2. Autorisez tous les utilisateurs qui déploient ces ressources à usurper l'identité du nouveau compte de service.
  
  Pour ce faire, attribuez aux utilisateurs un rôle qui inclut l'autorisation iam.serviceAccounts.actAs, comme le rôle "Utilisateur du compte de service" (roles/iam.serviceAccountUser). Vous pouvez accorder ce rôle sur le projet ou sur le compte de service. Pour obtenir les instructions nécessaires, consultez Gérer l'usurpation d'un compte de service.
3. Activez les contraintes de règle d'administration suivantes pour appliquer des contrôles d'autorisation de compte de service lors de l'association de comptes de service à des ressources.
  - constraints/dataflow.enforceComputeDefaultServiceAccountCheck
  - constraints/dataproc.enforceComputeDefaultServiceAccountCheck
  La contrainte de règle d'administration constraints/dataproc.enforceComputeDefaultServiceAccountCheck effectue également des contrôles d'autorisation pour Cloud Data Fusion.
  
  Remarque : Ces contraintes liées aux règles d'administration ne sont visibles que dans les environnements avec l'ancien comportement. Si vous ne voyez pas ces contraintes, cela signifie qu'elles sont déjà appliquées dans votre environnement.
4. (Facultatif) Utilisez l'outil d'application de règle d'administration booléenne pour vérifier que les contraintes de règle d'administration sont bien appliquées dans tous vos projets.
5. Lorsque vous déployez de nouvelles ressources, utilisez le nouveau compte de service au lieu du compte de service Compute Engine par défaut.
Si vous souhaitez continuer à rattacher le compte de service Compute Engine par défaut aux nouvelles ressources, procédez comme suit :
1. (Facultatif) Utilisez les recommandations de rôle pour réduire le champ d'application des autorisations de façon sécurisée pour le compte de service Compute Engine par défaut.
  
  Le compte de service Compute Engine par défaut reçoit automatiquement le rôle très permissif Éditeur (roles/editor). Toutefois, nous ne recommandons pas l'utilisation d'un rôle aussi permissif dans les configurations de production.
  Remarque : Pour renforcer la sécurité de votre organisation, vous pouvez désactiver les attributions automatiques de rôles pour les comptes de service.
2. Assurez-vous que tous les utilisateurs qui déploient ces ressources ont la possibilité d'usurper l'identité du compte de service Compute Engine par défaut.
  
  Pour ce faire, attribuez aux utilisateurs un rôle qui inclut l'autorisation iam.serviceAccounts.actAs, comme le rôle "Utilisateur du compte de service" (roles/iam.serviceAccountUser). Vous pouvez accorder ce rôle sur le projet ou sur le compte de service Compute Engine par défaut. Pour obtenir les instructions nécessaires, consultez Gérer l'usurpation d'un compte de service.

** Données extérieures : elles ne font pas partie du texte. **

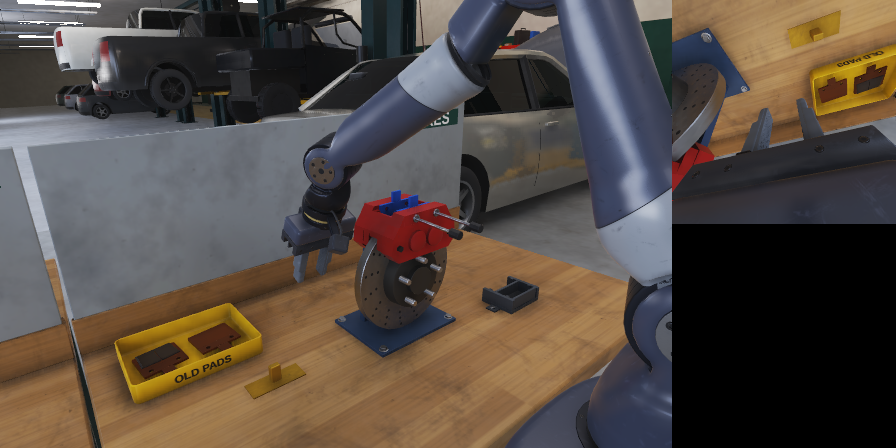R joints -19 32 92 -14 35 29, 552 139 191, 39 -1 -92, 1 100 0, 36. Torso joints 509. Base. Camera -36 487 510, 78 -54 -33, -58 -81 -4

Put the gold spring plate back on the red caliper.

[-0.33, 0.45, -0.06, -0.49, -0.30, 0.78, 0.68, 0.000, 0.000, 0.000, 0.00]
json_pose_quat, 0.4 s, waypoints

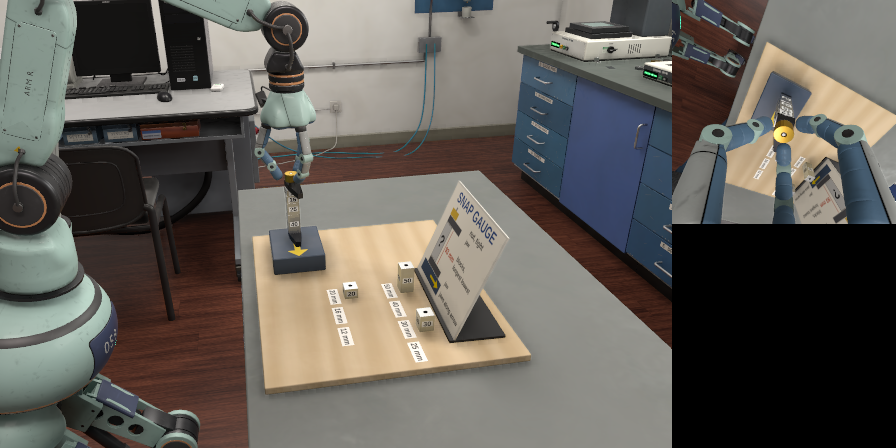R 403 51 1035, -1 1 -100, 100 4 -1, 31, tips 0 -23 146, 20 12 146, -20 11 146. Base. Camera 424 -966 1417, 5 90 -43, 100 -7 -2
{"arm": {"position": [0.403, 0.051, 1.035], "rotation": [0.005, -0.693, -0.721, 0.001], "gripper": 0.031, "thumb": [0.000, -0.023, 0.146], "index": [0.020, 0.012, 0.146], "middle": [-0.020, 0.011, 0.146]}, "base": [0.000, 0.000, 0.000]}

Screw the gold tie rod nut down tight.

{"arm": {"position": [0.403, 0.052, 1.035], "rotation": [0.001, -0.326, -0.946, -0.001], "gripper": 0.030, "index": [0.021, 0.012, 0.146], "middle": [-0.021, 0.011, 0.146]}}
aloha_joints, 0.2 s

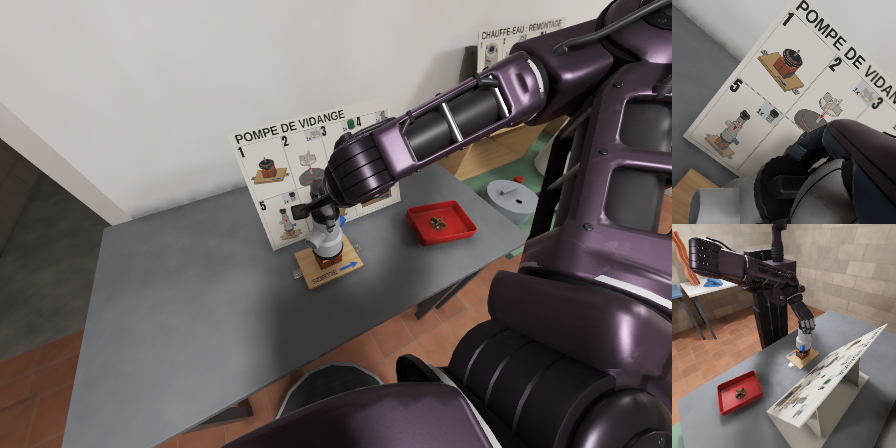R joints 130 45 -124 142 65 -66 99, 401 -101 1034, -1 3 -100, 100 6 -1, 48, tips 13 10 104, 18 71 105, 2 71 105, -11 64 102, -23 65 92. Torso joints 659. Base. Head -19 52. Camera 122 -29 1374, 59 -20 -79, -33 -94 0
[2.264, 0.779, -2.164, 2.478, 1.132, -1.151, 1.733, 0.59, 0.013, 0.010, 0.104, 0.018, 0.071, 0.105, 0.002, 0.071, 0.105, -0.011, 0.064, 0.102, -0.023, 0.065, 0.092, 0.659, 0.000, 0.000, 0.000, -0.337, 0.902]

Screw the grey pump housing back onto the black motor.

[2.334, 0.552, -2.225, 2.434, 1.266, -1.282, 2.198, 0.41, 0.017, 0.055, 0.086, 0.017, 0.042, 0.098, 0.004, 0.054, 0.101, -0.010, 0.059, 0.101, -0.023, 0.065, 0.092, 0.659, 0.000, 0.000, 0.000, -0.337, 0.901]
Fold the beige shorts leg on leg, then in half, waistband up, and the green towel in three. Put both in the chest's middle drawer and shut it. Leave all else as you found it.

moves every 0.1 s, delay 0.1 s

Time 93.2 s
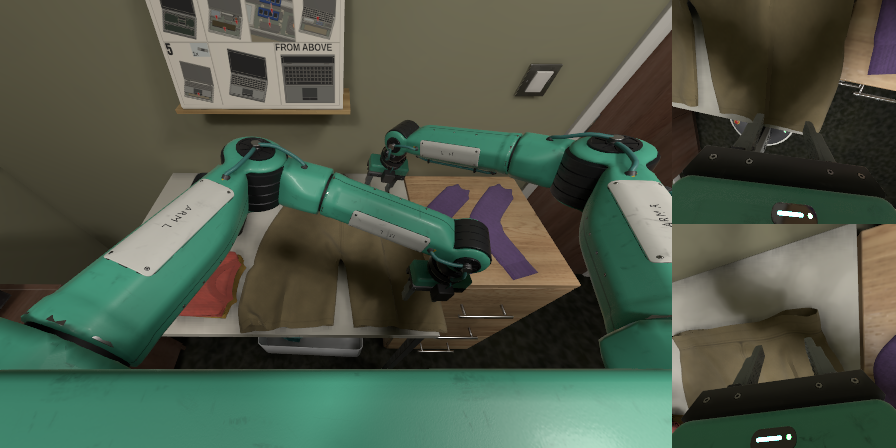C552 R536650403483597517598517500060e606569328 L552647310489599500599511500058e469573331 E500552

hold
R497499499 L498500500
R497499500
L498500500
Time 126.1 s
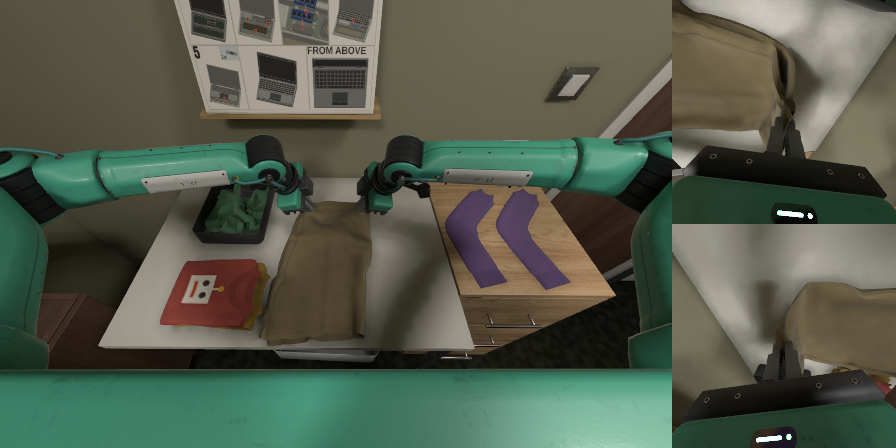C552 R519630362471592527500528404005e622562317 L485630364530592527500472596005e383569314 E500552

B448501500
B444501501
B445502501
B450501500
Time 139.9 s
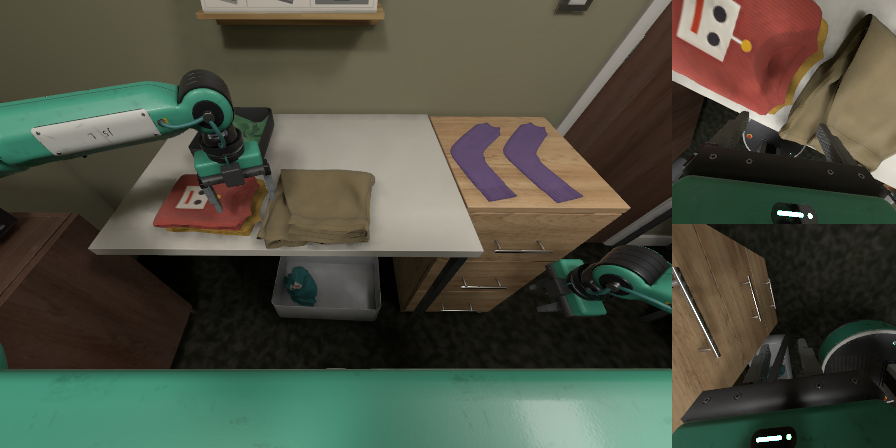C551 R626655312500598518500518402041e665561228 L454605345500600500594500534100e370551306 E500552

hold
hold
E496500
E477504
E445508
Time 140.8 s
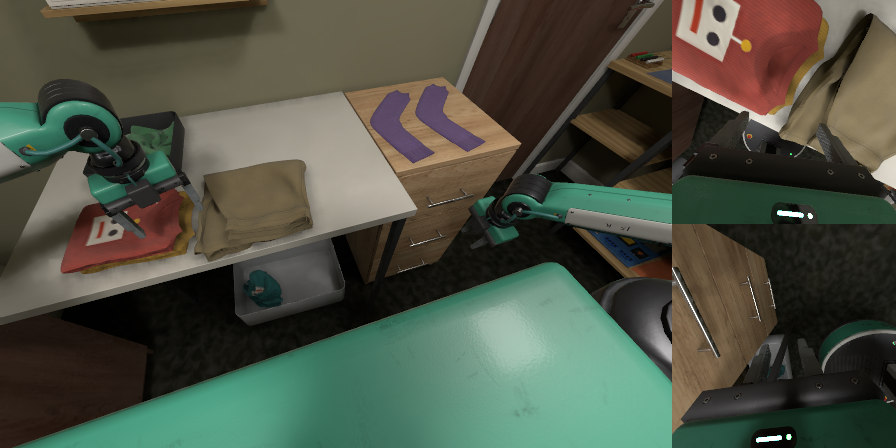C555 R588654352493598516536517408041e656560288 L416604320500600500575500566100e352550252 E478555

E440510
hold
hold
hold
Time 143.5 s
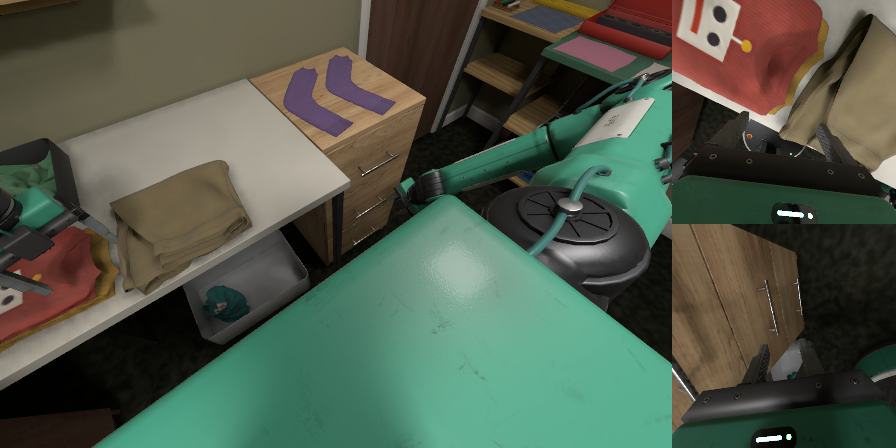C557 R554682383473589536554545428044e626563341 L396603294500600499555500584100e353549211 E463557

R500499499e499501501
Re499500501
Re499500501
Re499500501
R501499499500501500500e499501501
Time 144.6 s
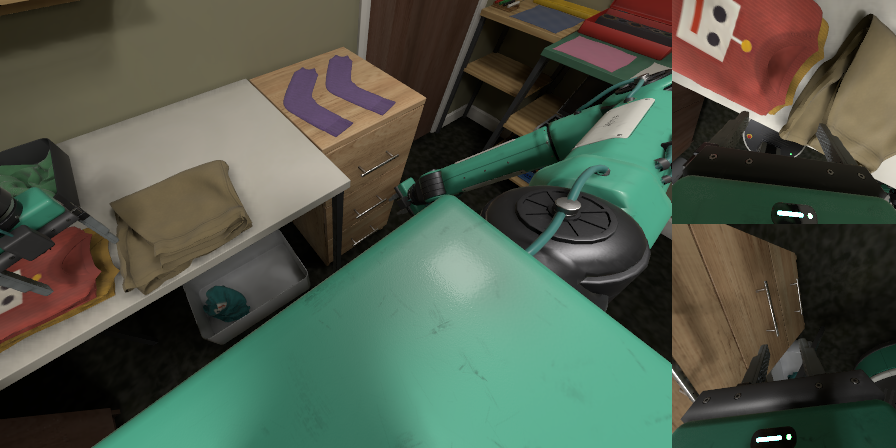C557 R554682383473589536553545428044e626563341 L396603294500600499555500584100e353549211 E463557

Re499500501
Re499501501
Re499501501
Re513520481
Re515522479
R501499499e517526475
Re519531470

  Remarque : Si vous disposez d'un grand nombre de projets, vous pouvez utiliser l'outil de recherche d'écarts d'autorisations pour identifier les utilisateurs pouvant déployer des ressources, mais ne pouvant pas emprunter l'identité du compte de service Compute Engine par défaut.
3. Activez les contraintes de règle d'administration suivantes pour appliquer des contrôles d'autorisation de compte de service lors de l'association de comptes de service à des ressources.
  - constraints/dataflow.enforceComputeDefaultServiceAccountCheck
  - constraints/dataproc.enforceComputeDefaultServiceAccountCheck
4. (Facultatif) Utilisez l'outil d'application de règle d'administration booléenne pour vérifier que les contraintes de règle d'administration sont bien appliquées dans tous vos projets.